The slump in sales has raised uncertainty over the market potential of Rubraca which has hampered recent efforts to raise capital, Clovis stated.
Clovis is also blaming a regulatory factor for teetering on the edge of bankruptcy.
Over recent months, the FDA has shifted its review of poly (ADP-ribose) polymerase (PARP) inhibitors like Rubraca to overall survival (OS) data—a change that according to Clovis “has created uncertainty with respect to the timing, likelihood, and scope of an approval” for the supplemental NDA filed by company with the FDA for Rubraca as a first-line maintenance treatment for women with advanced ovarian cancer regardless of biomarker status who have responded to first-line platinum-based chemotherapy.
The regulatory shift also “may result in uncertainty” for the company’s Type II variation filing for a similar indication with the European Medicines Agency, “which we had been planning on to finally level the competitive landscape with our two competitors that have existing and established labels in the first-line maintenance treatment indication setting,” Clovis stated.
Those two PARP inhibitor competitors are the AstraZeneca/Merck & Co. co-developed Lynparza® (olaparib), and GlaxoSmithKline (GSK)’s Zejula® (niraparib).
Both products generate more for their companies than Rubraca does for Clovis. GSK reported £338 million ($385 million) in Zejula revenues during the first nine months of 2022. Lynparza finished the first half of 2022 with $1.291 billion in sales for AstraZeneca and $541 million in profits for Merck. (AstraZeneca is set to report Q3 results Thursday, for which Merck has recorded an additional $284 million in quarterly profits).
GSK is seeking FDA advice on whether to withdraw from its label its second-line maintenance indication in ovarian cancer based on final OS data from the trial that supported approval for Zejula in that indication. The FDA had scheduled a meeting of its Oncology Drugs Advisory Committee (ODAC) for this month, only to cancel that meeting, indicating that it was no longer necessary.

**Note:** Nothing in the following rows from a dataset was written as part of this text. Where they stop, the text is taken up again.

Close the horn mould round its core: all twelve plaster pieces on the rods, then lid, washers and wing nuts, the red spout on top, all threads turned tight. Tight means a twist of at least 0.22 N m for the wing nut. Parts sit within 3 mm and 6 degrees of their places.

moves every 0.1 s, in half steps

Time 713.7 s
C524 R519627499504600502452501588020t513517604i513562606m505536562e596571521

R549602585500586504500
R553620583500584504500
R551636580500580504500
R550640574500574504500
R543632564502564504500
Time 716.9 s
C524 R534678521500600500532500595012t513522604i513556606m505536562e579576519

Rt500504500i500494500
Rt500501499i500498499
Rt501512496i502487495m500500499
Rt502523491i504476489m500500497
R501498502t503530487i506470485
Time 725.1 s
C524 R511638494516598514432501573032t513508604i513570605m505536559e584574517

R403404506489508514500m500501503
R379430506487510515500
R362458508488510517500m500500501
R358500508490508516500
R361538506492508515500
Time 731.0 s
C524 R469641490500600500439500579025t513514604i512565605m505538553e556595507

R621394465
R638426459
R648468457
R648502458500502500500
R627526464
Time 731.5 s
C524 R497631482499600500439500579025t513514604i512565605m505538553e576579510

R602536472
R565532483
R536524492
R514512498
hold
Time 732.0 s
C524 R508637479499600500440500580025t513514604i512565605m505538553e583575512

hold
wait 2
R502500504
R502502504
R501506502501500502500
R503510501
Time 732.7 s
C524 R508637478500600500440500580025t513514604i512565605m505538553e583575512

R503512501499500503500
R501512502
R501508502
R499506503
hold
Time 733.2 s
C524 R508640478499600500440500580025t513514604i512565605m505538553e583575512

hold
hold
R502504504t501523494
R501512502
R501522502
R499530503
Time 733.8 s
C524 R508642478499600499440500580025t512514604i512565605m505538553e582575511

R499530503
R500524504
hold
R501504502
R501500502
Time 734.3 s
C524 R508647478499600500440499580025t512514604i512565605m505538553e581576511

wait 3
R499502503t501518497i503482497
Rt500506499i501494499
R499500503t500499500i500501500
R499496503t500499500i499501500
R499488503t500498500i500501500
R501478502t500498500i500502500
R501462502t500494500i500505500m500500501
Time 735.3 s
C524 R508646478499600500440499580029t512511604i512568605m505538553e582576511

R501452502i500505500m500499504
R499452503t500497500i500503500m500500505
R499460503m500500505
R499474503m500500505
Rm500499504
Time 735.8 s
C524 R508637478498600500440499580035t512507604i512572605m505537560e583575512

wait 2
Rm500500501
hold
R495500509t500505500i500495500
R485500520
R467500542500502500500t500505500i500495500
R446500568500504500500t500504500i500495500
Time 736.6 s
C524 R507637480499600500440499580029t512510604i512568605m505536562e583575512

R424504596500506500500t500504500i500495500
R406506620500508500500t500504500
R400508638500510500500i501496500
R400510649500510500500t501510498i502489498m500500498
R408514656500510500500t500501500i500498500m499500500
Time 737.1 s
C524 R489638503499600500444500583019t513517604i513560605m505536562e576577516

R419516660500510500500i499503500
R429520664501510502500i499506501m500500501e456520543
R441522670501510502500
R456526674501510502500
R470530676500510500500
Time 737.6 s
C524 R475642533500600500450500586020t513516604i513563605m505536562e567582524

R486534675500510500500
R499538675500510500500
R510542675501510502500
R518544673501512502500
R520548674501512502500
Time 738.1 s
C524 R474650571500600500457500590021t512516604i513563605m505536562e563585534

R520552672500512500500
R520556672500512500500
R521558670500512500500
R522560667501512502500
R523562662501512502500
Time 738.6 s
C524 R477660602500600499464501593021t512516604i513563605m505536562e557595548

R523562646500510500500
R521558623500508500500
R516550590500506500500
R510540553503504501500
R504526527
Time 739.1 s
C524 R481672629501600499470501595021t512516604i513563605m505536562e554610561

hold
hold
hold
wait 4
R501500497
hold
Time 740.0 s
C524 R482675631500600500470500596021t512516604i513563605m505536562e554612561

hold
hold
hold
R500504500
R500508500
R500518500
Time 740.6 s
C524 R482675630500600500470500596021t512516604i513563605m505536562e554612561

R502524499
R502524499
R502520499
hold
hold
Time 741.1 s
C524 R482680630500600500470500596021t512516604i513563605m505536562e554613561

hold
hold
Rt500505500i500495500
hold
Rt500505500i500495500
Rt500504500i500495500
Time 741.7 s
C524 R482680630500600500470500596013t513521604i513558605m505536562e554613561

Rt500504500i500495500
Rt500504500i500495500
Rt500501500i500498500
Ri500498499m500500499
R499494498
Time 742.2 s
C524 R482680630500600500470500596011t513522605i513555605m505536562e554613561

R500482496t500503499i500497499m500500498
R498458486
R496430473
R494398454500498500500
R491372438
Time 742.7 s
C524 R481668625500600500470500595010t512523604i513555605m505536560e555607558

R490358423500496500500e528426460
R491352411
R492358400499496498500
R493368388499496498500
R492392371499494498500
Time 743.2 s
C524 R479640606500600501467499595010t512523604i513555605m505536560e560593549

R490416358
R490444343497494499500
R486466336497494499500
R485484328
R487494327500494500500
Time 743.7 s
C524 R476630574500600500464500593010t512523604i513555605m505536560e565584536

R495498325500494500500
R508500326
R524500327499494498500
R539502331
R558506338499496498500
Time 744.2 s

“While neither the FDA nor GSK have publicly stated the reason for the cancelation of the meeting, if the outcome of discussions between the FDA and GSK is a withdrawal or narrowing of that indication, we cannot assure you that the FDA would not seek to similarly limit our second line maintenance indication in ovarian cancer,” Clovis cautioned. “As a substantial portion of our Rubraca revenue is attributable to that indication, we would expect that a limiting of our second line maintenance indication could result in a significant impact on our revenue, although the timing and magnitude of such impact is not currently ascertainable.”
“This new regulatory framework has created an uncertain commercial landscape for Rubraca (and to a certain extent, other PARP inhibitors) and has impacted the perceived market opportunity and revenue potential for Rubraca (and to a certain extent, other PARP inhibitors.”